Le Front commun regroupe la Confédération des syndicats nationaux (CSN), la Centrale des syndicats du Québec (CSQ), la Fédération des travailleurs et travailleuses du Québec (FTQ) et l'Alliance du personnel professionnel et technique de la santé et des services sociaux (APTS).
La veille, le 25 octobre, la Fédération interprofessionnelle de la santé du Québec (FIQ), qui ne fait pas partie du Front commun et qui représente 80 000 travailleuses et travailleurs de la santé, a annoncé que ses membres ont voté à 95 % en faveur de la grève. La FIQ représente des infirmières, des infirmières auxiliaires, des inhalothérapeutes et des perfusionnistes cliniques.

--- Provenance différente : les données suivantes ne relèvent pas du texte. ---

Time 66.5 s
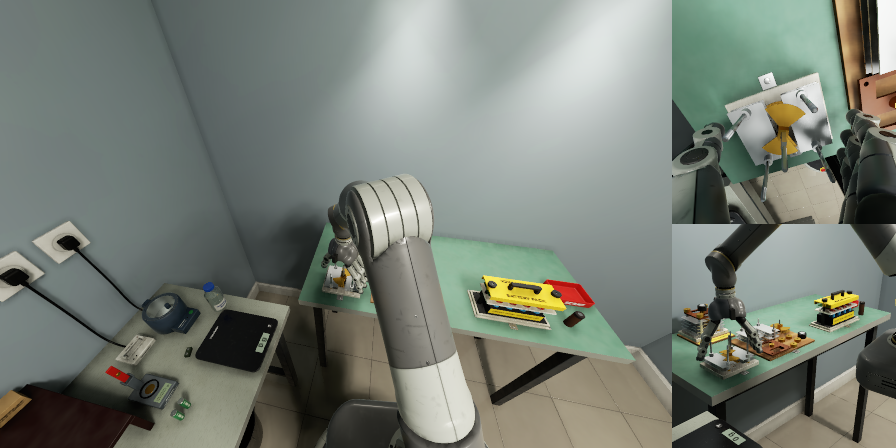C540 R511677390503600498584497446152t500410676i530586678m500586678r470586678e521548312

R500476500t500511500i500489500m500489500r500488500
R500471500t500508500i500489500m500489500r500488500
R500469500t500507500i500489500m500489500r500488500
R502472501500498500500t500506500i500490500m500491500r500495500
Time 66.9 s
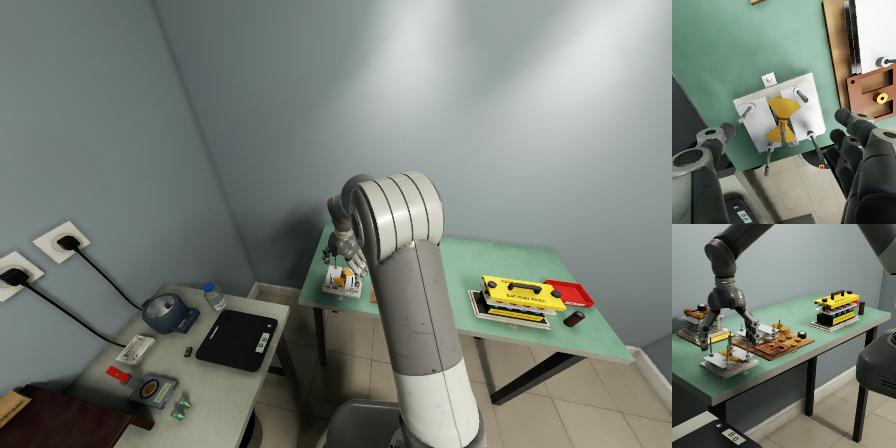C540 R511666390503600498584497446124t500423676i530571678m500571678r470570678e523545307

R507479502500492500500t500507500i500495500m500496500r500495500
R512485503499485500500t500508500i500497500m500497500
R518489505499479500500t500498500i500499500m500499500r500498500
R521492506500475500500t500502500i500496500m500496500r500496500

« C'est un mandat fort pour dire au gouvernement que les propositions qu'on reçoit à la table de négociation sont inacceptables. Déjà que nos conditions de travail sont très difficiles, ce que François Legault veut faire c'est les dégrader encore plus en nous traitant comme des pions interchangeables. Il n'a aucun respect pour notre jugement professionnel ou notre vie personnelle. Que les gestionnaires d'établissement se préparent : la grève s'en vient », affirme Julie Bouchard, présidente de la FIQ.
Cela veut dire qu'en date du 25 octobre, tous les travailleuses et travailleurs de la santé, des programmes sociaux et de l'éducation du Québec se sont prononcés en faveur de l'exercice de leur droit de grève. Le Front commun avait déjà annoncé le 17 octobre que ses membres ont voté en moyenne à 95 % en faveur d'un mandat de grève. Selon les dirigeants du Front commun, un tel appui ne s'est pas vu depuis 50 ans (voir communiqué ci-dessous).

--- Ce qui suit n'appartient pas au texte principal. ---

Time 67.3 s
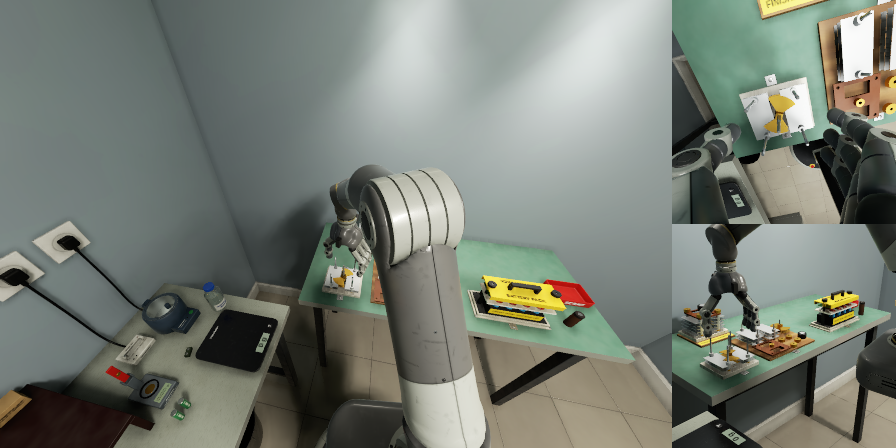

La Fédération autonome des enseignants (FAE), qui compte 60 000 membres et qui ne fait pas partie du Front commun, s'est aussi prononcée pour une grève générale illimitée.
« Les membres nous l'ont clairement signifié : le statu quo n'est pas une option. Les conditions de travail et d'exercice des profs, doit-on le rappeler, sont aussi les conditions d'apprentissage des élèves. Les manchettes rapportent depuis des mois la situation critique du système scolaire québécois. Il est grand temps que le gouvernement Legault prenne les moyens nécessaires pour que la rentrée 2023 soit la dernière à se passer dans des circonstances pareilles », déclare Mélanie Hubert, présidente de la FAE.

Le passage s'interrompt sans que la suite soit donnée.